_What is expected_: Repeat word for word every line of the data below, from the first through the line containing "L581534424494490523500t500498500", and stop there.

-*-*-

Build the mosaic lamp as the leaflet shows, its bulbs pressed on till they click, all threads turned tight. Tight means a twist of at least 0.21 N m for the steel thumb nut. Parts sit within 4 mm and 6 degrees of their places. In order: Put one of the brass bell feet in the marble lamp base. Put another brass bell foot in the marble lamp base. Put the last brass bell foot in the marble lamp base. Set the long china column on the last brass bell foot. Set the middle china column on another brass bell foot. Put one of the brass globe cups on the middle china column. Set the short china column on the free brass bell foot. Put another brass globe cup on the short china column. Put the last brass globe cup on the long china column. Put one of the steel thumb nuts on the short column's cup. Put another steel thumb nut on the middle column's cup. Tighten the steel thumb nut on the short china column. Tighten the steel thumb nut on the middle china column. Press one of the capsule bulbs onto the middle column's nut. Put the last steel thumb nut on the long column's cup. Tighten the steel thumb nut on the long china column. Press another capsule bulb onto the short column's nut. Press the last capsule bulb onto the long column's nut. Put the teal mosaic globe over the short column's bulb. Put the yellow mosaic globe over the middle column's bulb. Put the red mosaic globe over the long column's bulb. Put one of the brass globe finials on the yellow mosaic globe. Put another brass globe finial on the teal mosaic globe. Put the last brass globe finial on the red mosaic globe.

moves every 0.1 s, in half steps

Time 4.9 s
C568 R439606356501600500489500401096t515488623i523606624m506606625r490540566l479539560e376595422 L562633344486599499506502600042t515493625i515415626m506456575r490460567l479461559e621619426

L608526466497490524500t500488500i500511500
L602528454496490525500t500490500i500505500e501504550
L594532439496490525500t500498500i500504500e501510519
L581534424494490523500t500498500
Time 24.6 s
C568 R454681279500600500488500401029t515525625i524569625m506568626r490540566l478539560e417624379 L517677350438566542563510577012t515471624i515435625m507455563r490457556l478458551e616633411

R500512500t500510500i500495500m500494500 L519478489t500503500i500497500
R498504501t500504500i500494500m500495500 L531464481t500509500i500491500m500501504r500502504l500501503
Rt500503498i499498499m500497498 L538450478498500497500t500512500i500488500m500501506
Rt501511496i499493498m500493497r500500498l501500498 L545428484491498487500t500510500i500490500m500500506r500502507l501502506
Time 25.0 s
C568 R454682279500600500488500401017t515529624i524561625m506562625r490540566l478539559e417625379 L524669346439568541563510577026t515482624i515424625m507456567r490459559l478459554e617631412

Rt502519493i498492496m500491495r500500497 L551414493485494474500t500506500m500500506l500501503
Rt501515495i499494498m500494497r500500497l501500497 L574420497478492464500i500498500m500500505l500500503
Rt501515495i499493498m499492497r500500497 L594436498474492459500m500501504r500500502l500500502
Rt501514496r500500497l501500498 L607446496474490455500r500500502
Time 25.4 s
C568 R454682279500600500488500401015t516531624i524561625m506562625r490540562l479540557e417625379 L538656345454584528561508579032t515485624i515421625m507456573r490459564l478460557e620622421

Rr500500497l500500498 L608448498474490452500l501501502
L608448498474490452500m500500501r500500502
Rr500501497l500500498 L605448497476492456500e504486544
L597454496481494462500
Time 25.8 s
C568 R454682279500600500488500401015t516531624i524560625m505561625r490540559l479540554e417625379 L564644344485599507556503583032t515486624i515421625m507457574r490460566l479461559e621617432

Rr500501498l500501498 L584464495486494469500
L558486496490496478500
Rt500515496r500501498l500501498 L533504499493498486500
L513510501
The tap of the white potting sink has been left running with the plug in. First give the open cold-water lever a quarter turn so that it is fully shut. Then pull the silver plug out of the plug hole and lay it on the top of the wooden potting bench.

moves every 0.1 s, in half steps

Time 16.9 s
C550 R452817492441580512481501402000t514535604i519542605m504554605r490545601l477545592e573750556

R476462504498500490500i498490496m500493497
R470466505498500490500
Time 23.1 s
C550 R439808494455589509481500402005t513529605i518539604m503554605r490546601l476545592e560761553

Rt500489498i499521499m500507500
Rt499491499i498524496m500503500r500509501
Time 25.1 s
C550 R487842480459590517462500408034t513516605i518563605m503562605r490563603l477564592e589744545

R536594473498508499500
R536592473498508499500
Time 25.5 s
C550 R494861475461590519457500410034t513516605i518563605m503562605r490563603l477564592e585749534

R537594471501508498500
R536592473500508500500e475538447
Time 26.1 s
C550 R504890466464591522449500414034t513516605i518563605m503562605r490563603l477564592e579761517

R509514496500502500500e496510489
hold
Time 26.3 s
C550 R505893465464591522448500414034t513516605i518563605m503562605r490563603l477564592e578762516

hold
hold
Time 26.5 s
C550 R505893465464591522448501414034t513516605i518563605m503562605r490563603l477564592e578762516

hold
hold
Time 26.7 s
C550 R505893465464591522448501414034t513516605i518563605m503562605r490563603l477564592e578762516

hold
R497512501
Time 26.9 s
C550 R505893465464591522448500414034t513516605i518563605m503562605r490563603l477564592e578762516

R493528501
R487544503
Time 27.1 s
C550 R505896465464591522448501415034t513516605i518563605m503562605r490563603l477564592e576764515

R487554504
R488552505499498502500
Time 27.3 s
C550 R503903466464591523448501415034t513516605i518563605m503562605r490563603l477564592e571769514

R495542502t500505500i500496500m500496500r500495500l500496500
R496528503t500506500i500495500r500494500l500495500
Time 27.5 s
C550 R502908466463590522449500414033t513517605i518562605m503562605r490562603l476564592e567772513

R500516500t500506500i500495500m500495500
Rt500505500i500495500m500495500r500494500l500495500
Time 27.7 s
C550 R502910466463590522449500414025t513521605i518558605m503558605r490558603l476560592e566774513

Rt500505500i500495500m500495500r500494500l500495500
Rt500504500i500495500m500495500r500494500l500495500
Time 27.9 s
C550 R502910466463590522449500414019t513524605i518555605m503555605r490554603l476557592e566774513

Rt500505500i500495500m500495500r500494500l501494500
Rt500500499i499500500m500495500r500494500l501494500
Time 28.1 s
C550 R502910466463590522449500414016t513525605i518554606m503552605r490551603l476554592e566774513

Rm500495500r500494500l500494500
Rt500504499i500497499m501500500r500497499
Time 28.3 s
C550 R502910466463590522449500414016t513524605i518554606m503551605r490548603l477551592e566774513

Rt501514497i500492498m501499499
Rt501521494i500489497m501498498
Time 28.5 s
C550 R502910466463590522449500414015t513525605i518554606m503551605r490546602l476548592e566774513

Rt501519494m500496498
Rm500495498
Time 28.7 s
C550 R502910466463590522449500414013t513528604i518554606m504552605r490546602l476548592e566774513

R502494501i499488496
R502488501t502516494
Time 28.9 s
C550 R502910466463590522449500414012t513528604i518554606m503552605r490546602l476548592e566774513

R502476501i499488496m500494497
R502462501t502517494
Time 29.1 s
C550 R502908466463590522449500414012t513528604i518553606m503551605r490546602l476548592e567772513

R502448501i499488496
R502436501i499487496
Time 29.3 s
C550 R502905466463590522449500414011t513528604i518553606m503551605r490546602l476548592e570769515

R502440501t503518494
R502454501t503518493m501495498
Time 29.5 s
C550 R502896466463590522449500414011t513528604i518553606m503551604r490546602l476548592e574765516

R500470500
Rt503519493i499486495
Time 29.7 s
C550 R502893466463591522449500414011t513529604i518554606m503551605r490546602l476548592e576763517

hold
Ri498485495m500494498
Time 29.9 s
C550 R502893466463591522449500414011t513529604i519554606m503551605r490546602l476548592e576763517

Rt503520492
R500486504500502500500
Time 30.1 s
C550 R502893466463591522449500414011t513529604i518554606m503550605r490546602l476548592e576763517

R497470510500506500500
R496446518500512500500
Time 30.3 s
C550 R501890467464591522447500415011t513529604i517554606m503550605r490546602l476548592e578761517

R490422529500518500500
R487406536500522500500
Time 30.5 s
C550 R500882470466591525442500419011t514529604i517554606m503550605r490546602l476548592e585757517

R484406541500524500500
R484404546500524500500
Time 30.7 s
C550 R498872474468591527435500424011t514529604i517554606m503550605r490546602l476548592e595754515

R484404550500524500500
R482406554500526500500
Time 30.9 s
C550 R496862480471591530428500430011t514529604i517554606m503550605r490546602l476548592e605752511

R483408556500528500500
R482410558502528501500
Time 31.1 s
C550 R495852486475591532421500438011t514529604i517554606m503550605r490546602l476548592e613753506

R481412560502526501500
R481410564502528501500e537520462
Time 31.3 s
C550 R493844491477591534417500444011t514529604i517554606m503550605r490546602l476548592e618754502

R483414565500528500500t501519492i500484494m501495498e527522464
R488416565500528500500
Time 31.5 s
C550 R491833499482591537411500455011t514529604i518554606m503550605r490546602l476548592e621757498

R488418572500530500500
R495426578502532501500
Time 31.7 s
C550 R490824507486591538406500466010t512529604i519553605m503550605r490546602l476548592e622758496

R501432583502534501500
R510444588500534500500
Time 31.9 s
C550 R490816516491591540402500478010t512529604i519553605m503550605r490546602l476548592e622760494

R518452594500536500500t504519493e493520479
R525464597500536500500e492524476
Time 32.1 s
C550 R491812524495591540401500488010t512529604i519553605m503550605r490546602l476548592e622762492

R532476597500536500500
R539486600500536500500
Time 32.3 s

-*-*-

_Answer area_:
Build the mosaic lamp as the leaflet shows, its bulbs pressed on till they click, all threads turned tight. Tight means a twist of at least 0.21 N m for the steel thumb nut. Parts sit within 4 mm and 6 degrees of their places. In order: Put one of the brass bell feet in the marble lamp base. Put another brass bell foot in the marble lamp base. Put the last brass bell foot in the marble lamp base. Set the long china column on the last brass bell foot. Set the middle china column on another brass bell foot. Put one of the brass globe cups on the middle china column. Set the short china column on the free brass bell foot. Put another brass globe cup on the short china column. Put the last brass globe cup on the long china column. Put one of the steel thumb nuts on the short column's cup. Put another steel thumb nut on the middle column's cup. Tighten the steel thumb nut on the short china column. Tighten the steel thumb nut on the middle china column. Press one of the capsule bulbs onto the middle column's nut. Put the last steel thumb nut on the long column's cup. Tighten the steel thumb nut on the long china column. Press another capsule bulb onto the short column's nut. Press the last capsule bulb onto the long column's nut. Put the teal mosaic globe over the short column's bulb. Put the yellow mosaic globe over the middle column's bulb. Put the red mosaic globe over the long column's bulb. Put one of the brass globe finials on the yellow mosaic globe. Put another brass globe finial on the teal mosaic globe. Put the last brass globe finial on the red mosaic globe.

moves every 0.1 s, in half steps

Time 4.9 s
C568 R439606356501600500489500401096t515488623i523606624m506606625r490540566l479539560e376595422 L562633344486599499506502600042t515493625i515415626m506456575r490460567l479461559e621619426

L608526466497490524500t500488500i500511500
L602528454496490525500t500490500i500505500e501504550
L594532439496490525500t500498500i500504500e501510519
L581534424494490523500t500498500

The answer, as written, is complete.